Lina Abu Akleh, the journalist's niece, urged the ICC to investigate her aunt's death at a press conference in The Hague.

"The evidence is extremely clear and we expect the ICC to act," she said, indicating that she had asked to meet ICC prosecutor Karim Khan.

"My family still doesn't know who fired the fatal bullet and who was in the chain of command that killed my aunt," she added.

Rodney Dixon, the lawyer mandated by Al Jazeera, considered for his part that there was an "attempt to completely conceal" the circumstances of the death of the journalist on the part of Israel.

The journalist's death stems from "a systematic and large-scale campaign" by Israel against Al Jazeera, he said, also referring to the destruction of the building that housed the Qatari channel's office in Gaza during an Israeli bombardment in 2021.

“There is clearly an attempt to shut down Al Jazeera and silence it,” he added to the press, while saying he believed “that justice would be done for Shireen”.

Me Dixon said he had not yet had a formal meeting with a member of the prosecutor's office but had submitted evidence, some on memory cards.

After receiving complaints from individuals or groups of individuals, the ICC Attorney General independently decides which cases to submit to the judges of the Court.

It is then up to these judges to decide whether or not the prosecutor should open a preliminary investigation, which may be followed by a full investigation and, if necessary, one or more indictments.

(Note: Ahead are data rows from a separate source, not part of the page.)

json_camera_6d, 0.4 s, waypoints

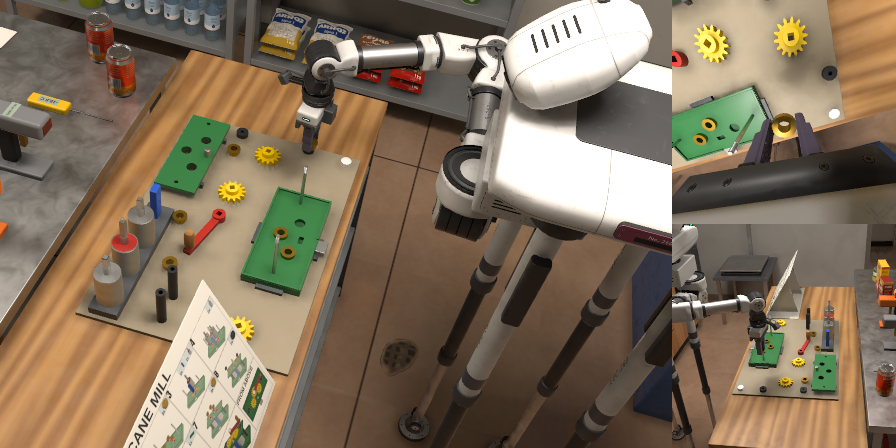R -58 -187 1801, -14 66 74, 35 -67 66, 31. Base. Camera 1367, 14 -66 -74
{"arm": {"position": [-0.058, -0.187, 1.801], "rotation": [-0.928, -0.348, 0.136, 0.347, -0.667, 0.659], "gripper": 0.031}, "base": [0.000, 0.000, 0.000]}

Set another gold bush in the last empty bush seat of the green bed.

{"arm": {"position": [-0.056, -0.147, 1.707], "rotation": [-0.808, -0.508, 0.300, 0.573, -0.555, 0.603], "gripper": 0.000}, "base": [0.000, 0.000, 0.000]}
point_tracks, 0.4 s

However, according to the ICC, without the majority of cases, these complaints do not lead to investigations.

In November, outgoing Israeli Prime Minister Yair Lapid called the Justice Ministry's decision to investigate the death of Shireen Abu Akleh a "mistake".

“We will not cooperate with an external investigation, and will not allow interference in internal investigations,” added Mr. Lapid, whose country is not a party to the Rome treaty which established the ICC.